Responsables :
Mathilde Bernard et
Florence Tanniou, avec
Guillaume Peureux
« Le séminaire a lancé un nouveau projet collectif autour de la notion d’ « urgence ». Cette réflexion poursuit les travaux de LCR sur l’actualité, qui interrogent toute vision (contemporaine ou rétrospective) de l’écriture comme fixation de l’intemporel, notamment parce que ces représentations conduisent à sous-estimer tout écrit qui afficherait la part du circonstanciel dans sa production. Il s’agit de considérer les formes d’inscription de l’actualité dans des écrits que l’histoire a consacrés comme littéraires aussi bien que dans ceux qu’elle exclut. Au sein de cette interrogation, plusieurs catégories d’urgences sont envisagées - urgence politique, spirituelle, millénariste, économique, circonstancielle, etc -, et il convient de distinguer les différents motifs invoqués pour justifier cette urgence d’écrire : danger, désir, nécessité interne ou demande externe.
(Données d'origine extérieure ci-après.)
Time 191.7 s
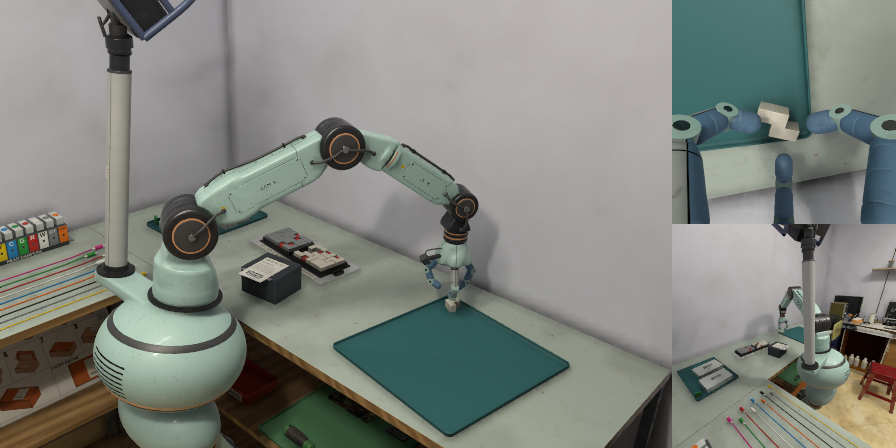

On s’interroge sur les modalités suivant lesquelles la littérature s’inscrit dans l’urgence, et reflète cette situation, ou l’invente. Nous nous penchons ainsi, d’une part, sur des faits - les circonstances d’édition, les jeux de concurrence entre éditeurs, la relation entre une édition et les événements qui l’environnent, en somme les faits qui touchent à la matérialité de la production du texte ; et d’autre part, sur la manière dont les écrits témoignent de cette situation d’urgence, la représentent, affichent l’effet qu’elle est censée produire sur eux, en réfléchissant aux enjeux rhétoriques ou esthétiques qui accompagnent cette représentation. On envisage plus particulièrement la part topique de l’urgence dans l’évocation de la genèse du texte, par exemple dans la peinture de la situation de l’écrivain ou dans l’évocation de l’urgence pécuniaire. Notre attention se porte sur son rôle comme instrument de
captatio benevolentiae, opérant suivant plusieurs modalités : revendication d’un certain rapport au vrai, d’une spontanéité lisible dans l’imperfection de la forme, ou encore expression pathétique d’une déploration, d’une indignation, d’une injonction ou d’une prière adressée, directement ou non, au lecteur.
Nous nous interrogeons ainsi sur l’urgence, ou la figuration de l’urgence - qui peut être en décalage avec les conditions réelles de publication -, comme stimulation d’écriture, et stimulation de lecture. Nous observons en particulier des écrits où l’invocation de l’urgence implique une croyance dans l’efficacité de l’écrit, pour influer sur la perception que le public peut avoir d’un événement, voire pour construire cet événement, ou l’effacer. Nous nous intéressons aussi au jugement porté sur les textes qui se présentent comme écrits dans l’urgence.
Ce questionnement est attentif à la spécificité de l’urgence pour les siècles anciens et notre attention se porte sur les mots et expressions qui la désignent, plus ou moins directement. Il s’agit en somme de saisir des indices de l’inscription de ces textes anciens dans leur présent, qu’elle soit réelle ou construite."